Feb 21, 2008

The best of Times, the worst of Times

Everyone seems to have an opinion about the New York Times expose of John McCain. From what I've read, most of them seem completely backwards (Howard Kurtz at the Washington Post has a good summary of the aftermath).

From my point of view, the story isn't the problem. It's the presentation.

Clearly, even these old allegations of questionable dealings with lobbyists and power brokers are worth rehashing. Unless you're a political junkie, you probably don't know about them. But the story goes further, leading with allegations of a close relationship between McCain and a female lobbyist named Vicki Iseman. According to the story, McCain's own people felt something inappropriate was going on and intervened to push Iseman out of his life.

That's newsworthy. And being newsworthy, it is incumbent upon the Times to ask why. Why did McCain have such a close relationship with this particular lobbyist? Why did his aides become so uncomfortable? Why did they take the extraordinary step of running her off?

The problem, it seems, is that many readers don't like the answers. The Times was left in the unenviable position of publishing these answers, knowing they are bound to offend and open the paper to attack, or hide them out of some rationale of good taste and fairness.

The Times had to publish the information. It's the business they're in. As HST was fond of saying, Buy the ticket, take the ride.

So what went wrong?

The story is full of jerky transitions, it lacks an authoritative voice, and the lede reads more like gawky innuendo than tough-minded reporting. As Gabriel Sherman reports, there was an internal battle over how best to release the beast.
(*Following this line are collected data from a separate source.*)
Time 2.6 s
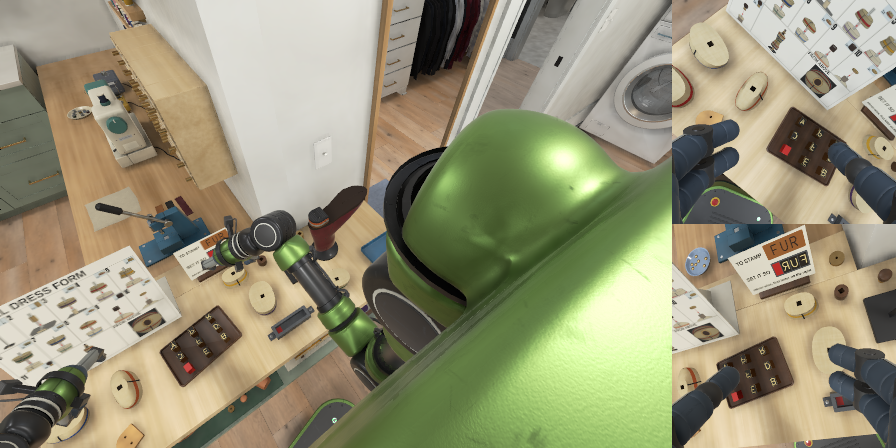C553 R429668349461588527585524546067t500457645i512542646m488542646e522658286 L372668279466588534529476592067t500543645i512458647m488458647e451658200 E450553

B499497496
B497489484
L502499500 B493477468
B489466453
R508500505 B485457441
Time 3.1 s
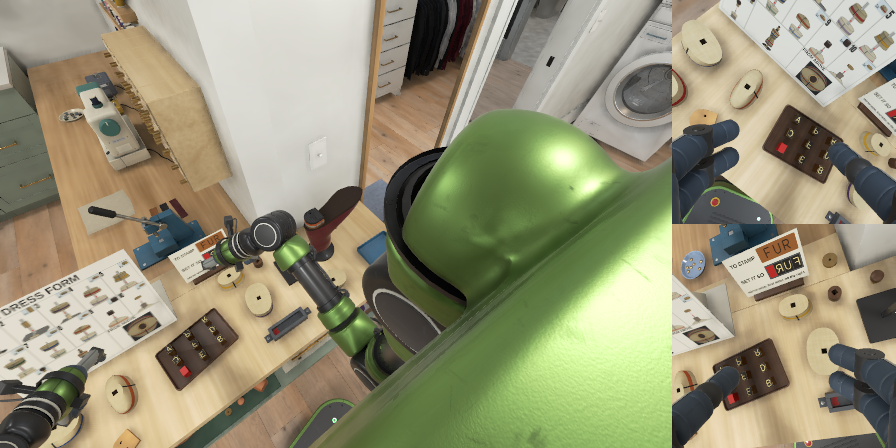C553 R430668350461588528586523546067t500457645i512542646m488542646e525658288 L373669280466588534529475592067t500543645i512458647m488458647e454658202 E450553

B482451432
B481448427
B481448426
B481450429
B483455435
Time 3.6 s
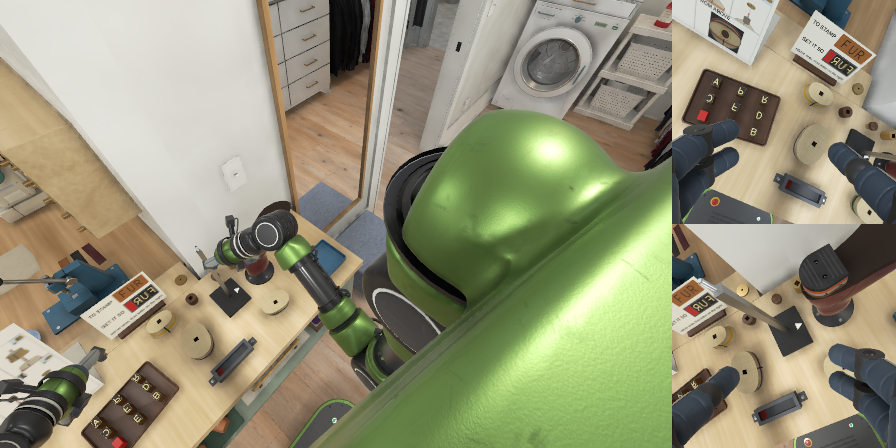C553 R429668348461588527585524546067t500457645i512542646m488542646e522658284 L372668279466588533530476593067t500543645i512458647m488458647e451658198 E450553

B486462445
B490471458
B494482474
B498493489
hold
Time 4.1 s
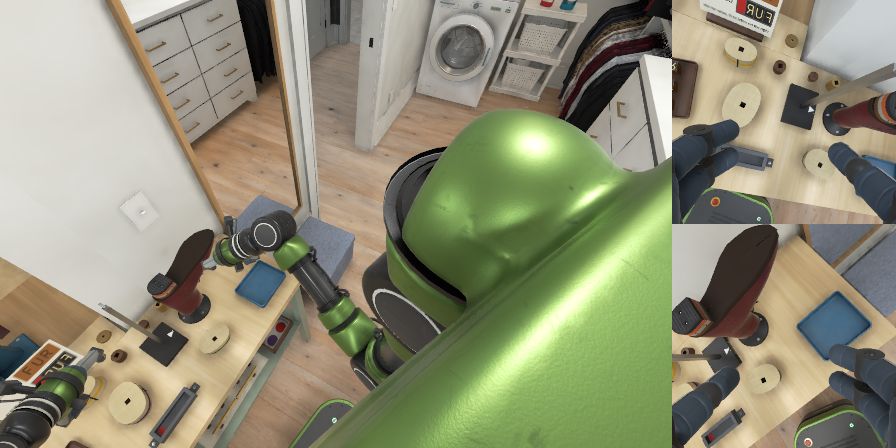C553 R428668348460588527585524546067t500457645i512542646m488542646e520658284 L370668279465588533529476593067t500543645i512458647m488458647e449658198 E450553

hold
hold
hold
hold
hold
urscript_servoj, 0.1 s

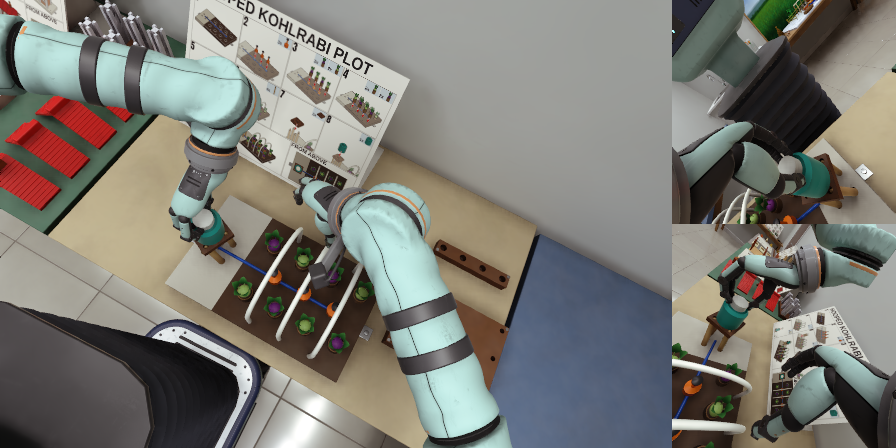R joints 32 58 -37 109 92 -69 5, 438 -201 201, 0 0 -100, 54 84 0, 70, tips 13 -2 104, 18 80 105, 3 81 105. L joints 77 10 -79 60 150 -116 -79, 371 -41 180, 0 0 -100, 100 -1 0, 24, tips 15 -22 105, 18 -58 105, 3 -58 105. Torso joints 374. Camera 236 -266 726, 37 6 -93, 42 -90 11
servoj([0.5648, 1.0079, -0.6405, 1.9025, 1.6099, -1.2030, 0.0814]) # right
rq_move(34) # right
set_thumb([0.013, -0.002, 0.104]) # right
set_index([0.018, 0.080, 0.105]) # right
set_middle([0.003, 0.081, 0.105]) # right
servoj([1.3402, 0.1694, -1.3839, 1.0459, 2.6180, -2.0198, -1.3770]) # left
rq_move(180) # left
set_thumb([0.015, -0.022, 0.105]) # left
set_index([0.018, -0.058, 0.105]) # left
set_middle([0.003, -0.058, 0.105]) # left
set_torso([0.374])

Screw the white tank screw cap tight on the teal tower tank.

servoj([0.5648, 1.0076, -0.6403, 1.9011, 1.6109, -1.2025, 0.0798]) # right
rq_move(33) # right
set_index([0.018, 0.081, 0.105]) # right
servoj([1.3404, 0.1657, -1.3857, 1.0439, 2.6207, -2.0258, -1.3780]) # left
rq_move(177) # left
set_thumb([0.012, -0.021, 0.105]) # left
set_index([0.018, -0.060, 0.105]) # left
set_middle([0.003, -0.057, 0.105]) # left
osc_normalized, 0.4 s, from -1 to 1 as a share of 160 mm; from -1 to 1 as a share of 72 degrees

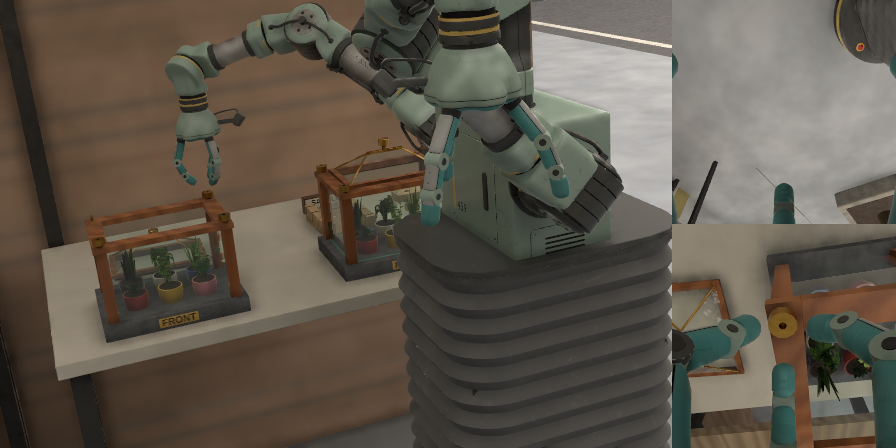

The result is a classic example of journalism by committee - too many cooks and all that.

In the end, I'd guess the more cautious (and senior) editor Bill Keller stripped out much of the reporters' context and background surrounding the allegations of an affair to expose the "facts," thereby leaving the reader to weigh them and decide for him or herself whether they rung true.

The "context and caveats" just aren't there.

Unfortunately, that kind of editing often has the opposite effect of its intent. It leaves the narrative full of holes. Readers - and interested parties - are left to fill those holes in with whatever opinions, theories, conspiracies they have at hand:

Are these gaps a result of shoddy or incomplete reporting? What aren't they telling us? Why did they lead with this allegation of an affair but not make explicit the connection to other parts of the story? Is the Times biased? Why do they hate John McCain? Hate Republicans? Did the paper slip in the bit about the affair just to embarrass McCain? What does Iseman have to do with the Keating Five?

Caution was misinterpreted as coyness. Coyness appears subjective. And subjectivity is an irresponsible motive when these kinds of charges are made.

Uncomfortable facts are like angry badgers. When you catch one, you need to deal with the damn thing yourself, not throw it to the reader and hope for the best.

(Note: David Brooks has an interesting analysis of the men behind McCain - and possibly behind the story.)